In sage, using the trick of differentiating from the answer by @stevengregory:

var("a,b,d,e,f,A,B,C,D,S1,S2")
eq1=(a*A+b*B)^2+d*A+e*B+f==0
eq2=(a*C+b*D)^2+d*C+e*D+f==0
eq3=2*(a*A+b*B)*(a+b*S1)+d+e*S1==0
eq4=2*(a*C+b*D)*(a+b*S2)+d+e*S2==0
solve([eq1,eq2,eq3,eq4],a,b,d,e,f)

$(\frac{BC-AD-(B-D)x+(A-C)y}{B-D})^2=0$

As you can see you get the double line through the two points. This is because technically a double line is tangent where it intersects.

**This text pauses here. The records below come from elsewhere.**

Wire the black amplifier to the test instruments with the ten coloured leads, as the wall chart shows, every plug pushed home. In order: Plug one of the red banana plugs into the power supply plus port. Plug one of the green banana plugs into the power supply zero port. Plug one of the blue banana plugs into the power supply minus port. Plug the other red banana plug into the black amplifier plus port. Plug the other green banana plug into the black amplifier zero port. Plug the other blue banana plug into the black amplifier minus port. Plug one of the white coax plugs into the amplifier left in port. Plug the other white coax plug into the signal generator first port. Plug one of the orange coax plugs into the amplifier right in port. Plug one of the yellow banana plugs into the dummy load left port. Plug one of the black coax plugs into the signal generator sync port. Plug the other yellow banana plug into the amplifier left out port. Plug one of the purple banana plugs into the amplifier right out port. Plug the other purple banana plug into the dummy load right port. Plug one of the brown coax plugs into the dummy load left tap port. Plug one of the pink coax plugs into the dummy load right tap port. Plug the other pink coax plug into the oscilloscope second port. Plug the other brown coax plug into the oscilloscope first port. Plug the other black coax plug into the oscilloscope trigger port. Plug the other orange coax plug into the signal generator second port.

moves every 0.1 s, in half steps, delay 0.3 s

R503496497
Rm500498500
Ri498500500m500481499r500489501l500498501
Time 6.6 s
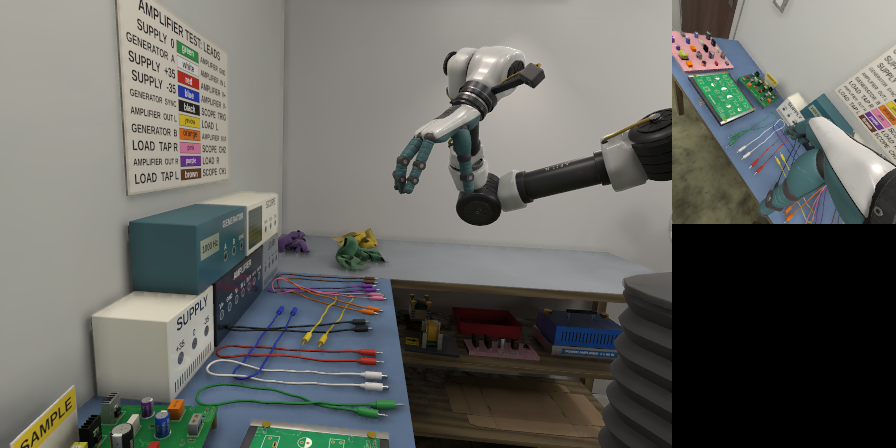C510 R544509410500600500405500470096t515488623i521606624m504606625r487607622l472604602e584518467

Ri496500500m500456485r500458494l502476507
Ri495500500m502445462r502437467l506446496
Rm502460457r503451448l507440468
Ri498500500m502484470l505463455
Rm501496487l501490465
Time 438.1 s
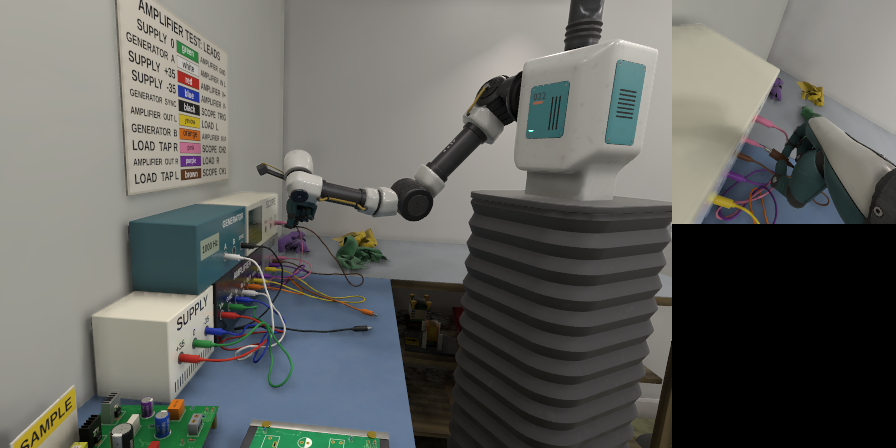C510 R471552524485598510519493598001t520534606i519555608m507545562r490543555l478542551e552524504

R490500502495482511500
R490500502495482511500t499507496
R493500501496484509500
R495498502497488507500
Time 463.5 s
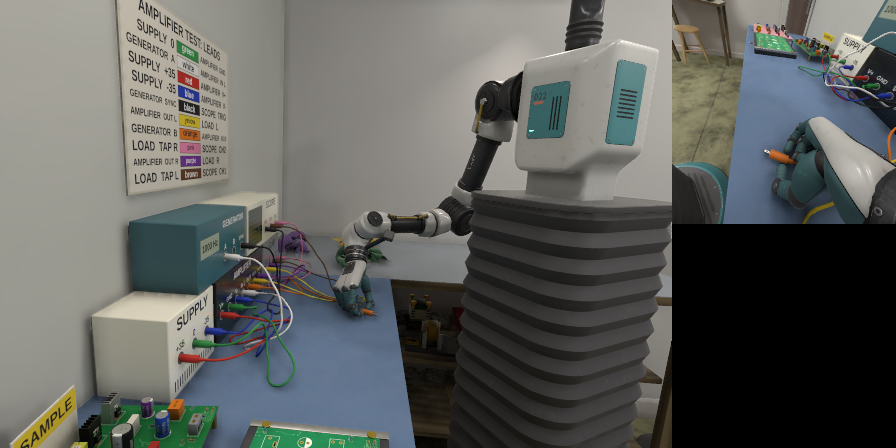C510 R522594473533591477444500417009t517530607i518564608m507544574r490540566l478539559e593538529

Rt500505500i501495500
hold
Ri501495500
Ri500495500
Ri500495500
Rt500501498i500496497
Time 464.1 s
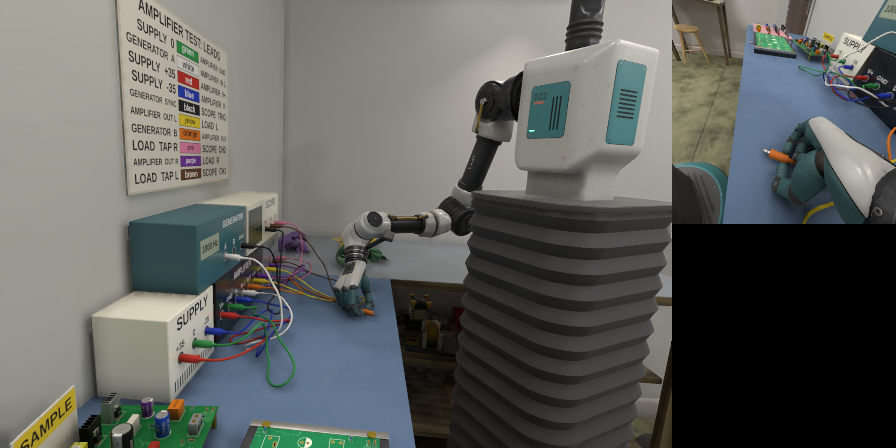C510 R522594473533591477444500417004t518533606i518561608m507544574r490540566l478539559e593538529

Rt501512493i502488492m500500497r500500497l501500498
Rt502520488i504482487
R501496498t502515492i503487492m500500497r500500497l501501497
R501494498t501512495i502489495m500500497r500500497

$(ax+(-(A(S_1 + S_2) - C(S_1 + S_2) - 2B + 2D)a/(2AS_1S_2 - 2CS_1S_2 - B(S_1 + S_2) + D(S_1 + S_2)))y)^2+(-2(2A^3S_1^2S_2^2 + 2C^3S_1^2S_2^2 - 2(2S_1^2S_2 + S_1S_2^2)C^2D + 2(S_1^2 + 2S_1S_2)CD^2 - 2D^3S_1 - 2B^3S_2 - 2(CS_1^2S_2^2 - DS_1S_2^2)A^2 + (2(2S_1S_2 + S_2^2)A + (S_1^2 - 2S_1S_2 - S_2^2)C - 2D(S_1 - 2S_2))B^2 - (2C^2S_1^2S_2^2 - 4CDS_1^2S_2 + (S_1^2 + 2S_1S_2 - S_2^2)D^2)A + (2C^2S_1^2S_2 - 2(S_1^2S_2 + 2S_1S_2^2)A^2 - (3S_1^2 + 2S_1S_2 - S_2^2)CD + 2D^2(2S_1 - S_2) + (4CS_1S_2^2 + (S_1^2 - 2S_1S_2 - 3S_2^2)D)A)B)a^2/(4A^2S_1^2S_2^2 + 4C^2S_1^2S_2^2 + (S_1^2 + 2S_1S_2 + S_2^2)B^2 - 4(S_1^2S_2 + S_1S_2^2)CD + (S_1^2 + 2S_1S_2 + S_2^2)D^2 - 4(2CS_1^2S_2^2 - (S_1^2S_2 + S_1S_2^2)D)A - 2(2(S_1^2S_2 + S_1S_2^2)A - 2(S_1^2S_2 + S_1S_2^2)C + (S_1^2 + 2S_1S_2 + S_2^2)D)B))x+(2(2A^3S_1^2S_2 + 2C^3S_1S_2^2 - 2(2S_1S_2 + S_2^2)C^2D + 2CD^2(S_1 + 2S_2) - (2(2S_1^2S_2 - S_1S_2^2)C - (S_1^2 + 2S_1S_2 - S_2^2)D)A^2 + 2(A(2S_1 + S_2) - CS_1 + D)B^2 - 2B^3 - 2D^3 + (2(S_1^2S_2 - 2S_1S_2^2)C^2 - (S_1^2 - 2S_1S_2 - 3S_2^2)CD - 2D^2S_2)A - (2(S_1^2 + 2S_1S_2)A^2 + (S_1^2 - 2S_1S_2 - S_2^2)C^2 + 4CDS_2 - ((3S_1^2 + 2S_1S_2 - S_2^2)C - 4DS_1)A - 2D^2)B)a^2/(4A^2S_1^2S_2^2 + 4C^2S_1^2S_2^2 + (S_1^2 + 2S_1S_2 + S_2^2)B^2 - 4(S_1^2S_2 + S_1S_2^2)CD + (S_1^2 + 2S_1S_2 + S_2^2)D^2 - 4(2CS_1^2S_2^2 - (S_1^2S_2 + S_1S_2^2)D)A - 2(2(S_1^2S_2 + S_1S_2^2)A - 2(S_1^2S_2 + S_1S_2^2)C + (S_1^2 + 2S_1S_2 + S_2^2)D)B))y+((4(CS_1^2S_2^2 - DS_1^2S_2)A^3 - 4(CS_2 - D)B^3 - (8C^2S_1^2S_2^2 - 4(3S_1^2S_2 + S_1S_2^2)CD + (3S_1^2 + 6S_1S_2 - S_2^2)D^2)A^2 + ((S_1^2 - 6S_1S_2 - 3S_2^2)C^2 + 4CD(S_1 + 3S_2) + 4((2S_1S_2 + S_2^2)C - D(2S_1 + S_2))A - 8D^2)B^2 + 4(C^3S_1^2S_2^2 - (2S_1^2S_2 + S_1S_2^2)C^2D + (S_1^2 + 2S_1S_2)CD^2 - D^3S_1)A - 2(2C^3S_1S_2^2 - 2(2S_1S_2 + S_2^2)C^2D + 2CD^2(S_1 + 2S_2) + 2((S_1^2S_2 + 2S_1S_2^2)C - (S_1^2 + 2S_1S_2)D)A^2 - 2D^3 - (2(S_1^2S_2 + 3S_1S_2^2)C^2 - (3S_1^2 + 10S_1S_2 + 3S_2^2)CD + 2D^2(3S_1 + S_2))A)B)a^2/(4A^2S_1^2S_2^2 + 4C^2S_1^2S_2^2 + (S_1^2 + 2S_1S_2 + S_2^2)B^2 - 4(S_1^2S_2 + S_1S_2^2)CD + (S_1^2 + 2S_1S_2 + S_2^2)D^2 - 4(2CS_1^2S_2^2 - (S_1^2S_2 + S_1S_2^2)D)A - 2(2(S_1^2S_2 + S_1S_2^2)A - 2(S_1^2S_2 + S_1S_2^2)C + (S_1^2 + 2S_1S_2 + S_2^2)D)B))=0$

The other solution is the unique parabola from your data.

For example for

A=-2
B=3
C=3
D=2
S1=-2
S2=1/2

we get

The problem is a degenerate case of the four conic sections through two points tangent to three lines in general position in ${\Bbb P}^2_{\Bbb C}$. The two points and two lines you supply are not in general position, since the points lie on the lines. But, since you seek a parabola, the line at infinity; $z=0$ is a third tangent line.